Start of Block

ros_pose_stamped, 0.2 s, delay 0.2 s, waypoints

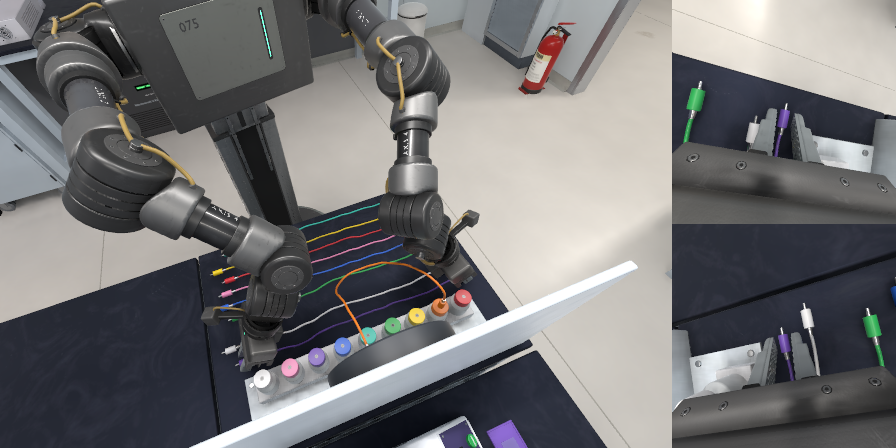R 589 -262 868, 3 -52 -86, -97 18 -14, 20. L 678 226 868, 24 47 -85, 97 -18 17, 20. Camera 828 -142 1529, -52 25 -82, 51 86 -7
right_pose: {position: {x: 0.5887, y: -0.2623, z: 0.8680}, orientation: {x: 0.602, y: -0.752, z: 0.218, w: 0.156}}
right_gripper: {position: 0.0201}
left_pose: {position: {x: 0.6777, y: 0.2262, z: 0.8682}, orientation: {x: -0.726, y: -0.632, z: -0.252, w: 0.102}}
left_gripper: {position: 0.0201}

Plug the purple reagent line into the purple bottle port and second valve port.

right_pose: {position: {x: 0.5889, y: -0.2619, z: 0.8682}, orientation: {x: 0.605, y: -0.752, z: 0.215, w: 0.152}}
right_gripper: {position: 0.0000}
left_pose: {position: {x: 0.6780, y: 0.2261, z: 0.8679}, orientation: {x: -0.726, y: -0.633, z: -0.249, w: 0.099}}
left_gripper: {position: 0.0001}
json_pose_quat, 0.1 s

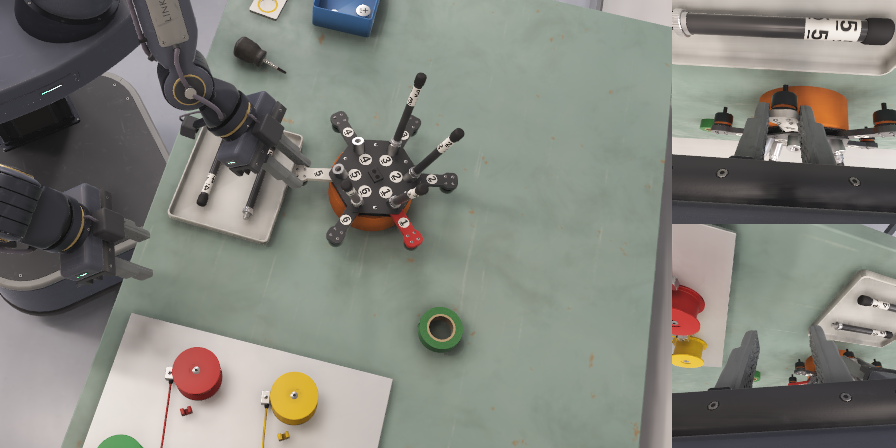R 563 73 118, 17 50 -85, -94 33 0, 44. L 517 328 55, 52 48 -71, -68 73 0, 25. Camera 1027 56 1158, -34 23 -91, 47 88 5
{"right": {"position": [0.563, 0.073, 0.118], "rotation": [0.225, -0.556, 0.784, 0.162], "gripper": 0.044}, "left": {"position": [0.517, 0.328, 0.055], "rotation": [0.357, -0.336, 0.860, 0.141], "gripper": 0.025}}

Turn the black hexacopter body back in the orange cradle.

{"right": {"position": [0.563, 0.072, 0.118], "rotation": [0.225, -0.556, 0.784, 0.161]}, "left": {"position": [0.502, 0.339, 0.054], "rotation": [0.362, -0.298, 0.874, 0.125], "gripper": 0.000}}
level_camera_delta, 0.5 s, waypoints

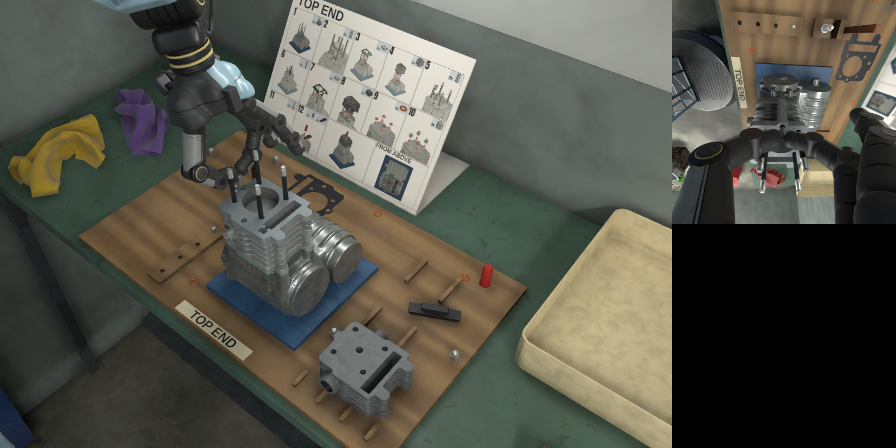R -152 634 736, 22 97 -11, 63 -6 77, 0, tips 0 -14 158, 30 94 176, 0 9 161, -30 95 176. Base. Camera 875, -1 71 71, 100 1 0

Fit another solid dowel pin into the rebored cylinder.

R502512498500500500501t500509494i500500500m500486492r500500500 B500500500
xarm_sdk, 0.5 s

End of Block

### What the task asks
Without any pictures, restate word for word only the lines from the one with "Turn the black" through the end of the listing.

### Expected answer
Turn the black hexacopter body back in the orange cradle.

{"right": {"position": [0.563, 0.072, 0.118], "rotation": [0.225, -0.556, 0.784, 0.161]}, "left": {"position": [0.502, 0.339, 0.054], "rotation": [0.362, -0.298, 0.874, 0.125], "gripper": 0.000}}
level_camera_delta, 0.5 s, waypoints

R -152 634 736, 22 97 -11, 63 -6 77, 0, tips 0 -14 158, 30 94 176, 0 9 161, -30 95 176. Base. Camera 875, -1 71 71, 100 1 0

Fit another solid dowel pin into the rebored cylinder.

R502512498500500500501t500509494i500500500m500486492r500500500 B500500500
xarm_sdk, 0.5 s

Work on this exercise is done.